Your engine runs on materials. To make those bombs, you’re going to need yellowcake, uranium cubes, and plutonium cubes. Use the calculator to compare materials your plans need with what is already in your stockpile. You might have a bunch of reactors churning along, but no mines supplying their fuel. Your factories will grind to a halt. That’s where players often fall short: they’ll build all these fancy facilities and forget about lowly mines that stock the assembly line. Without enough cubes, your fancy buildings is just sitting there. This costs you turns and lets your opponents catch up or even surpass you.

Psychological warfare is layer of espionage. Spies will let you steal other players’ buildings and produce from them as if it were your own, all while not having to pay them the full price. The espionage mechanic scales with number of spies you have, up to a maximum of 6 spies per player in a standard game. Having access to your opponent’s infrastructure allow you to fill gaps in your supply lines (when you’re short on scientists) or just take over their stuff entirely.

Their power becomes your power, but only if you know which buildings to target with spies and check if those buildings is already occupied, blockaded, or damaged. Sending out your spies blindly into useless buildings isnt productive; you’ll waste actions and give away part of your hand too soon.

Enter air power, which throws things into direct conflict. Bombers enables you to take out enemy infrastructure; fighters protect your own buildings against enemy bombers. This results in a rock-paper-scissors interaction that changes long-term strategy. When buildings are damaged, they can’t be brought back online till fixed (which requires time as well as money).
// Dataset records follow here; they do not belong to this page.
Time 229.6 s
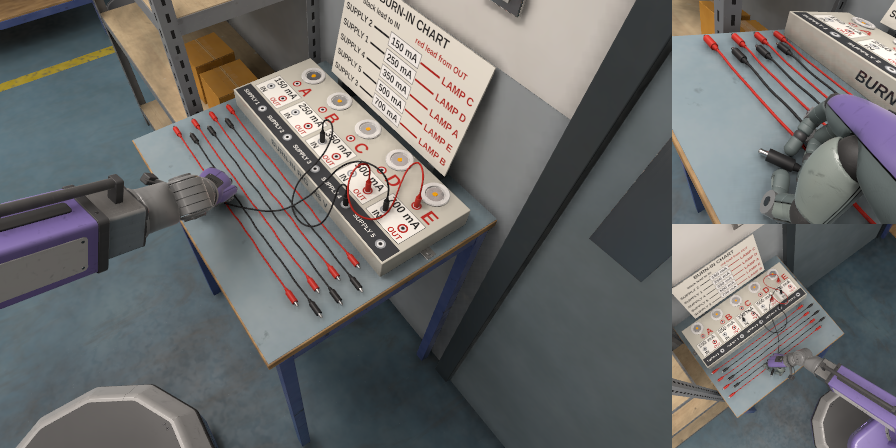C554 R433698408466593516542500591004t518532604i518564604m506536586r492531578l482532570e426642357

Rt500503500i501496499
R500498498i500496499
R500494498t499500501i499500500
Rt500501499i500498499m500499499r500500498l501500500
Your bomber count, along with your opponent’s defenses, go into the calculator to estimate if an attack is worth launching. If not, for example, if target has more fighters than you do bombers, then it will never launch. Knowing this saves you from wasting resources on useless attacks that only help your competition.

It all comes back to worker allocation. There are three types: engineers for construction, scientists for design and research, and general workers for simple tasks like operating stuff. If you misallocate them, then you’ll grind to a halt. If you have loads of cash but no one who know how to use it, what good does that do? To see where you stand on this front, the tool keeps track of your workforce and shows you when you’re about to be able to build a reactor or when you’re simply shuffling around yellowcake. It’s got a neat view of what you want to do versus what you can get done.

It’s all about consolidating when needed and pushing when necessary. In general, being well rounded works better than specializing early on. Build up enough scoring power to crush the final few minutes and enough production that you can survive the mid-game scramble. Depending on how many players are racing, their target scores will differ (lesser players = more points). So in lower player counts, haste makes waste. More than anything, be patient.

Keep an eye on your estimated burst and your opponent’s score. If you’re in contention, burn everything. If you’re way out of the running, slow down and sabotage. You should of want to be building bombs…you want to be building them at the right time so your opponents have no chance of stopping you. That’s where the difference between the greats and everyone else shows.